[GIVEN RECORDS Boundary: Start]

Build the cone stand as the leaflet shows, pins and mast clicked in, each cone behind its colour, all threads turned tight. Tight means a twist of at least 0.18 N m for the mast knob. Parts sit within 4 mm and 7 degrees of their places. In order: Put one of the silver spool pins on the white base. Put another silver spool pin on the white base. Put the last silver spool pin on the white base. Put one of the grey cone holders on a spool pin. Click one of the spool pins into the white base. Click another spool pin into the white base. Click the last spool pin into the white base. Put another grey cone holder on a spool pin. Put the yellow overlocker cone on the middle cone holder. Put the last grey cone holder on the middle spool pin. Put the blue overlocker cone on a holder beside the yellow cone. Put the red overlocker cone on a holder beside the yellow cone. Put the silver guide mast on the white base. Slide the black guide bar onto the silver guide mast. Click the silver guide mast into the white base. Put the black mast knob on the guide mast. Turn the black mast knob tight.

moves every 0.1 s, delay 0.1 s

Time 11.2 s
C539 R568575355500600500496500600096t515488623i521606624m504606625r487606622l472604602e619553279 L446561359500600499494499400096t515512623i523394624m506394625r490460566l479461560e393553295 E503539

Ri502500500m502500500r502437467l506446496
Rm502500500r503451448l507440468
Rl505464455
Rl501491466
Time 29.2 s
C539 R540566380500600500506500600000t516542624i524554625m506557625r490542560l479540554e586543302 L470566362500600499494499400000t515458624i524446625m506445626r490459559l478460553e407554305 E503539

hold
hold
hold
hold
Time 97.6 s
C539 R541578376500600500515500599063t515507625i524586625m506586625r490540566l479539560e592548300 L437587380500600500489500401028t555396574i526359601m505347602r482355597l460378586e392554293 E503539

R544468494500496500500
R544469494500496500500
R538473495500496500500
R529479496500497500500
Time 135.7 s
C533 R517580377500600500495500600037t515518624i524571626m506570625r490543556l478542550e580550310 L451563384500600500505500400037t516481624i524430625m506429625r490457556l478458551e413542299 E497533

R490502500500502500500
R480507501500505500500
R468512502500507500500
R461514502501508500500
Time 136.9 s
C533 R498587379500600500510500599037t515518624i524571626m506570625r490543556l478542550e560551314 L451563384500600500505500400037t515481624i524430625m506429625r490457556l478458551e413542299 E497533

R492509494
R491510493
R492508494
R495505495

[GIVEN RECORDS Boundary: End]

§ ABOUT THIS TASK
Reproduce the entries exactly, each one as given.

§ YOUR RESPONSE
Build the cone stand as the leaflet shows, pins and mast clicked in, each cone behind its colour, all threads turned tight. Tight means a twist of at least 0.18 N m for the mast knob. Parts sit within 4 mm and 7 degrees of their places. In order: Put one of the silver spool pins on the white base. Put another silver spool pin on the white base. Put the last silver spool pin on the white base. Put one of the grey cone holders on a spool pin. Click one of the spool pins into the white base. Click another spool pin into the white base. Click the last spool pin into the white base. Put another grey cone holder on a spool pin. Put the yellow overlocker cone on the middle cone holder. Put the last grey cone holder on the middle spool pin. Put the blue overlocker cone on a holder beside the yellow cone. Put the red overlocker cone on a holder beside the yellow cone. Put the silver guide mast on the white base. Slide the black guide bar onto the silver guide mast. Click the silver guide mast into the white base. Put the black mast knob on the guide mast. Turn the black mast knob tight.

moves every 0.1 s, delay 0.1 s

Time 11.2 s
C539 R568575355500600500496500600096t515488623i521606624m504606625r487606622l472604602e619553279 L446561359500600499494499400096t515512623i523394624m506394625r490460566l479461560e393553295 E503539

Ri502500500m502500500r502437467l506446496
Rm502500500r503451448l507440468
Rl505464455
Rl501491466
Time 29.2 s
C539 R540566380500600500506500600000t516542624i524554625m506557625r490542560l479540554e586543302 L470566362500600499494499400000t515458624i524446625m506445626r490459559l478460553e407554305 E503539

hold
hold
hold
hold
Time 97.6 s
C539 R541578376500600500515500599063t515507625i524586625m506586625r490540566l479539560e592548300 L437587380500600500489500401028t555396574i526359601m505347602r482355597l460378586e392554293 E503539

R544468494500496500500
R544469494500496500500
R538473495500496500500
R529479496500497500500
Time 135.7 s
C533 R517580377500600500495500600037t515518624i524571626m506570625r490543556l478542550e580550310 L451563384500600500505500400037t516481624i524430625m506429625r490457556l478458551e413542299 E497533

R490502500500502500500
R480507501500505500500
R468512502500507500500
R461514502501508500500
Time 136.9 s
C533 R498587379500600500510500599037t515518624i524571626m506570625r490543556l478542550e560551314 L451563384500600500505500400037t515481624i524430625m506429625r490457556l478458551e413542299 E497533

R492509494
R491510493
R492508494
R495505495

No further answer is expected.